A Machine-Readable Dataset on U.S Policies in Response to COVID-19 Epidemic

Allison Muir, MHA Operations Manager

The volunteer-driven COVID-19 Data Project is committed to procuring the most reliable data to educate and improve the knowledge that will benefit our future. As the nature of COVID-19 continues to change in the United States, state and local policies change in response. The Policy Track of the Project aims to generate a machine-readable, longitudinal dataset of the COVID-19 policies to educate and inform researchers, policy analysts, and community members.

In April 2020, our policy team adapted the process of a past collaborator, the Temple University Center for Public Health Law Research, to create a crowd-sourced structure for a COVID-19 policy review. Each volunteer is trained to read the documents individually for key identifiers, including name or number and the stated sufficient period. Each document is reviewed to include the following scope criteria categories: stay-at-home requirements; curfew restrictions; mask requirements; public gathering bans; social distancing requirements; operational orders for businesses, restaurants, and schools; medical procedure restrictions; travel constraints; and measures related to correctional facilities.

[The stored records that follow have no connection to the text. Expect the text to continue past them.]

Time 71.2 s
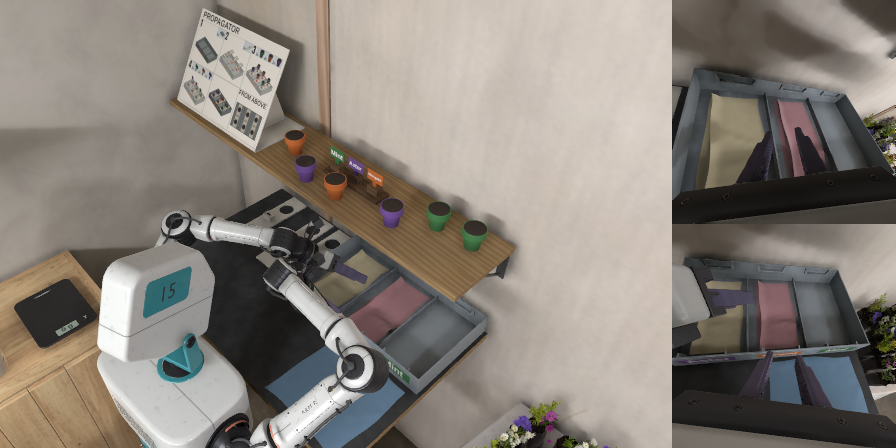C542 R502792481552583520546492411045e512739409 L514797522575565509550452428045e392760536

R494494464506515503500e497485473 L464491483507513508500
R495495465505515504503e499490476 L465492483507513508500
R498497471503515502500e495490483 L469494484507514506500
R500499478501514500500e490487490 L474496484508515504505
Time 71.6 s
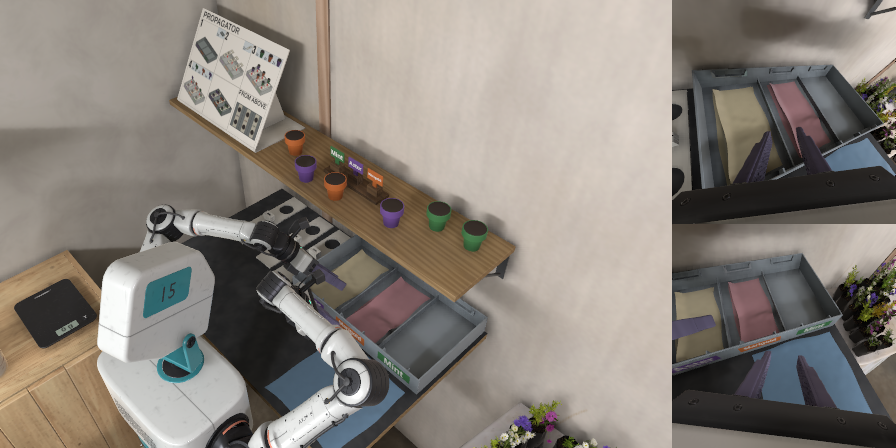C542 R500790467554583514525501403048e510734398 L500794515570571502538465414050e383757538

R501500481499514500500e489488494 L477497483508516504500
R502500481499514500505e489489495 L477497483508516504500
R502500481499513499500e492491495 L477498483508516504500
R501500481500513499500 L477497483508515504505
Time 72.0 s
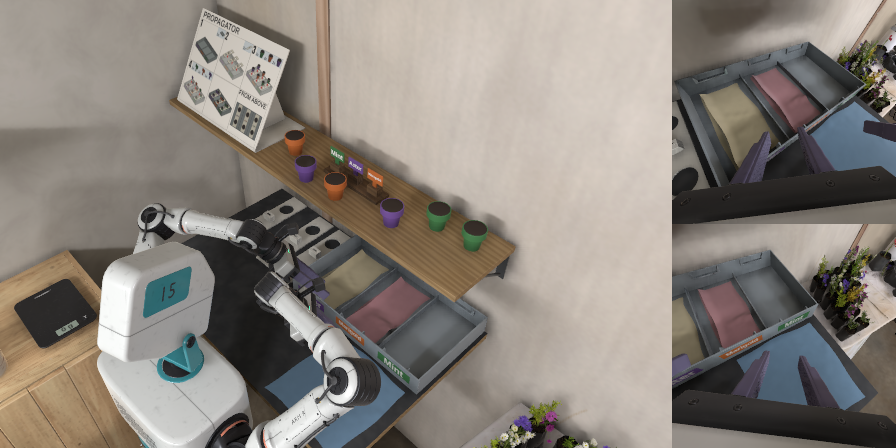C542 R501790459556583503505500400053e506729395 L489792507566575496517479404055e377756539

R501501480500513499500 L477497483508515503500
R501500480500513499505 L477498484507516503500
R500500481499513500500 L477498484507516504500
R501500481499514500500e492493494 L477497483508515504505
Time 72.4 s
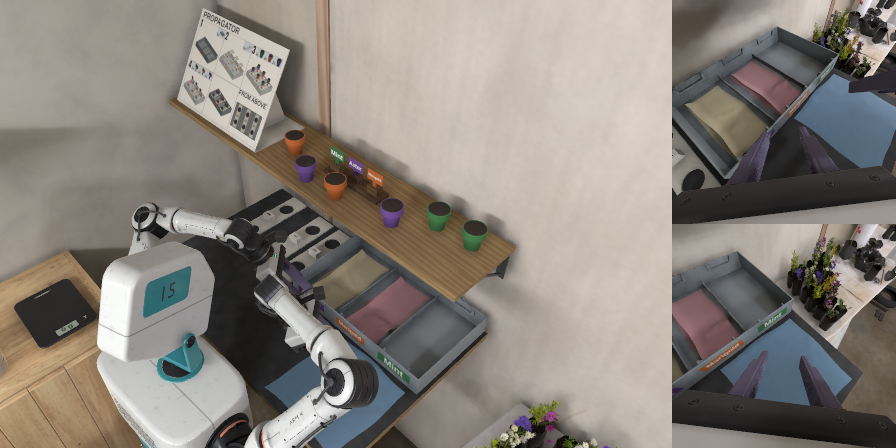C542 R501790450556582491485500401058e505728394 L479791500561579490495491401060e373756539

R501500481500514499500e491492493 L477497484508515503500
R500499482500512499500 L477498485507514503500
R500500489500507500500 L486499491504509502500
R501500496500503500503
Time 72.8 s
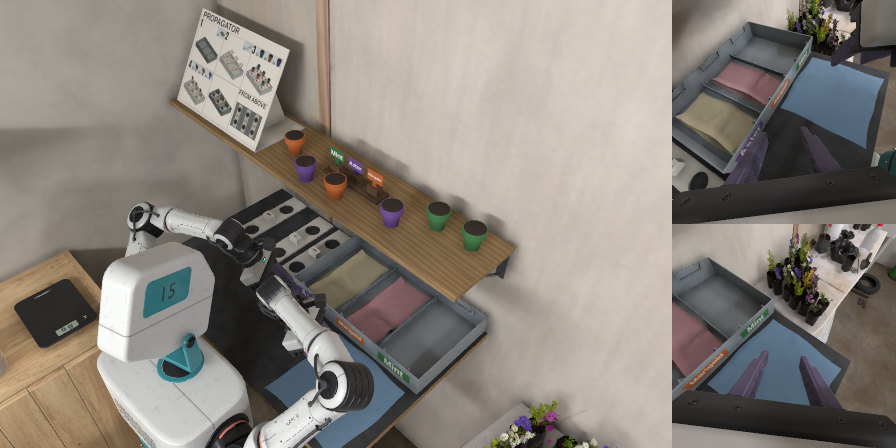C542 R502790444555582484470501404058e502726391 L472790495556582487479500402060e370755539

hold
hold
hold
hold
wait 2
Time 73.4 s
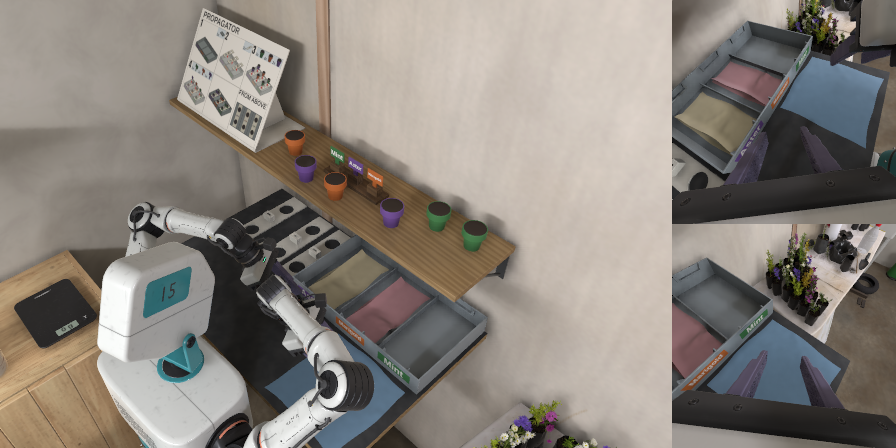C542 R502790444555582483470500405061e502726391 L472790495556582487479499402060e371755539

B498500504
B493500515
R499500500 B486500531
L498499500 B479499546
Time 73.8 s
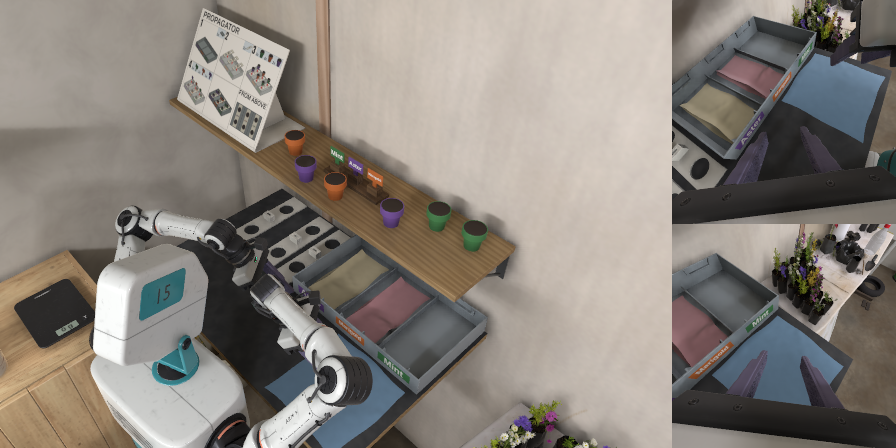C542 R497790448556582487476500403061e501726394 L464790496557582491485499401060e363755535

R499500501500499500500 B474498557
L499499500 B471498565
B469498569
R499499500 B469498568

The inclusion of these categories is labeled with binary variables (0 for no inclusion; 1 for inclusion). Ambiguous information, outside of the scope criteria, is also noted.

The documents reviewed include executive orders, health directives, proclamations, and policies related to COVID-19 that were released by U.S. states, territories, counties, and cities. Those released by the states and territories are reviewed within a week of online publication. The list of included cities and counties is expanded monthly. As of January 2021, 144 cities have been reviewed, and 108 have been included. The documents released by cities and counties are reviewed within a month of online publication. When a new city is identified, all applicable COVID-19 documents are reviewed regardless of the effective period or original publication date.

The original documents are published in non-standardized formats. The majority of them are not published in a machine-readable format. The use of "amendments" and "extensions" is not standardized. There is no apparent standard for the frequency of publication, the inclusion of topics, the complexity of the language used, or the detail level.

The Project has created a machine-readable longitudinal dataset and a collection of machine-readable COVID-19 policies that can serve as a resource and tool for researchers, policy analysts, community members, and policymakers. The dataset can be used in correlation with COVID-19 case data to observe the impact of the policies on the virus' spread. Over 100 users have accessed the dataset outside of the Project, and the dataset remains unique in its level of detail and quantity of included documents.

The success of our processes proves that crowd-sourced policy analysis is possible. The work of the Project revealed the need for standardized methods and collaboration by government bodies to improve policies' accessibility. Our Project has highlighted the need for policymakers to collaborate with open data initiatives to improve the accessibility and interoperability of their published documents.